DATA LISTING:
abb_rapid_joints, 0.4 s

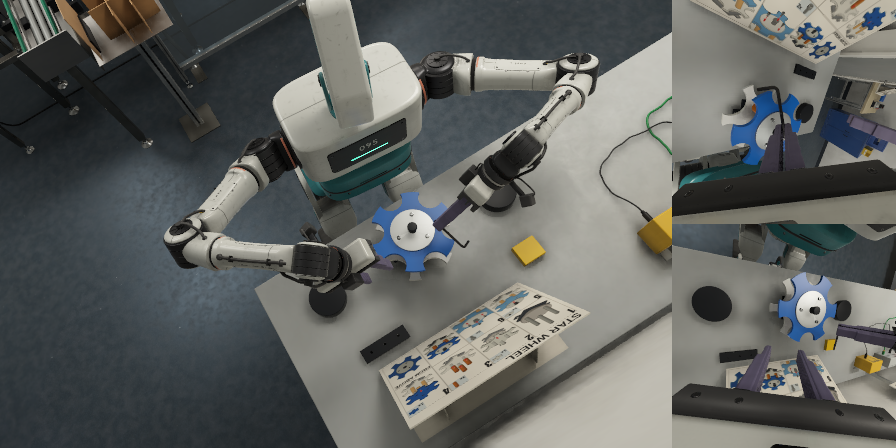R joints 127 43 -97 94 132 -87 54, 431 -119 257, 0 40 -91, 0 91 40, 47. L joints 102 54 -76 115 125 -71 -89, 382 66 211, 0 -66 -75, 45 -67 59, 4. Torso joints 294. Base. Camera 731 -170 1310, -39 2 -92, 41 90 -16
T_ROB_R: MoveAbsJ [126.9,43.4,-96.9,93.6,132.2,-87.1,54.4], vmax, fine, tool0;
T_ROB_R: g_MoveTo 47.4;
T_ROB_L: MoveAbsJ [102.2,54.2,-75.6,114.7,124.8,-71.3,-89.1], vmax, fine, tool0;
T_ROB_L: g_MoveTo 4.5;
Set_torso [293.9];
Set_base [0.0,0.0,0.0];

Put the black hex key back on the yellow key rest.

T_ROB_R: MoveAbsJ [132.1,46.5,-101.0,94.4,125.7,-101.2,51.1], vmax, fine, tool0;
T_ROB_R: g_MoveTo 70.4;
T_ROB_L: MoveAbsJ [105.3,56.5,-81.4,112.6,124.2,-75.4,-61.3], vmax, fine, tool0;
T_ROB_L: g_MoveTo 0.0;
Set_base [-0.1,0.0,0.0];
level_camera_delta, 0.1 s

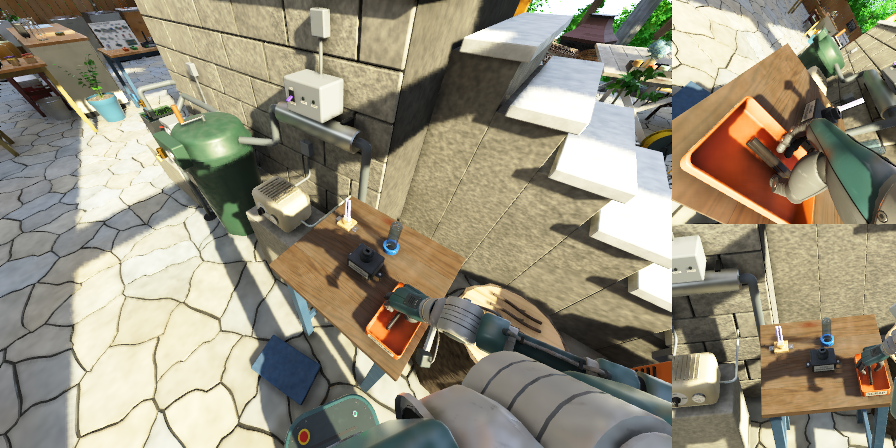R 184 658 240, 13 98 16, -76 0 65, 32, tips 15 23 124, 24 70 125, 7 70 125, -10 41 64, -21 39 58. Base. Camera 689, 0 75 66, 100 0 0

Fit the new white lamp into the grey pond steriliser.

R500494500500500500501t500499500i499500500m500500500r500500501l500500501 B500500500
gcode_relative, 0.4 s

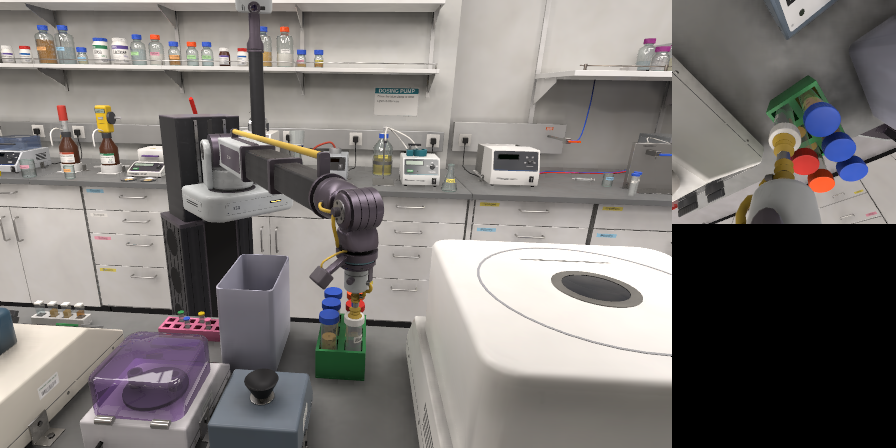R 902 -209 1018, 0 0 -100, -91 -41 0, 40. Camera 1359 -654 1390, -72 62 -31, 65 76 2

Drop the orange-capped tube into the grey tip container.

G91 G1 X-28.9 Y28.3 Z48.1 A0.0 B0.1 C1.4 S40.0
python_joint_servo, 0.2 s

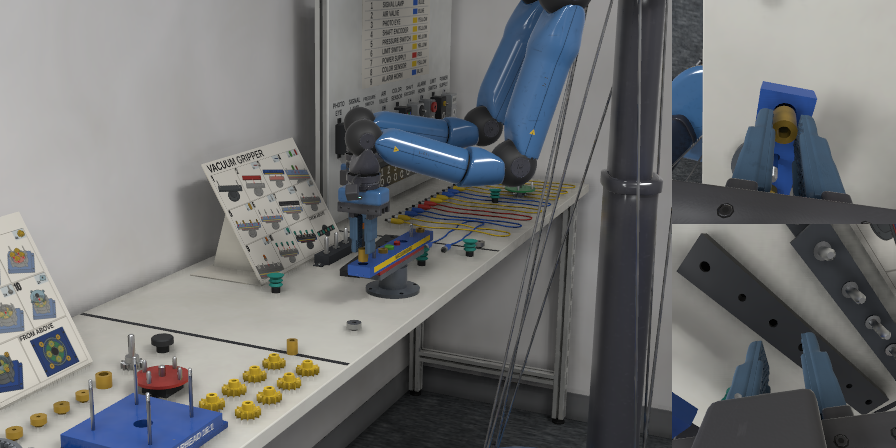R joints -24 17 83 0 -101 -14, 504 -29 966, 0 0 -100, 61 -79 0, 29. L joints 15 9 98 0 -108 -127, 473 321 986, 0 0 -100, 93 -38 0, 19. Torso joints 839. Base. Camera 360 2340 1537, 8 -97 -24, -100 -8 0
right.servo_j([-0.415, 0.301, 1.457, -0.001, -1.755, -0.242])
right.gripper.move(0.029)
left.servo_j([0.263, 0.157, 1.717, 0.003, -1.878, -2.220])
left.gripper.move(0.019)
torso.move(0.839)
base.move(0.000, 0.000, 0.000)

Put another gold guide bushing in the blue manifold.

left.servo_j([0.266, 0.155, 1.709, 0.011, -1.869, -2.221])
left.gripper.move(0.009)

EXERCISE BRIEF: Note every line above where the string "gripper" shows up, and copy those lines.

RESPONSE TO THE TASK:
right.gripper.move(0.029)
left.gripper.move(0.019)
left.gripper.move(0.009)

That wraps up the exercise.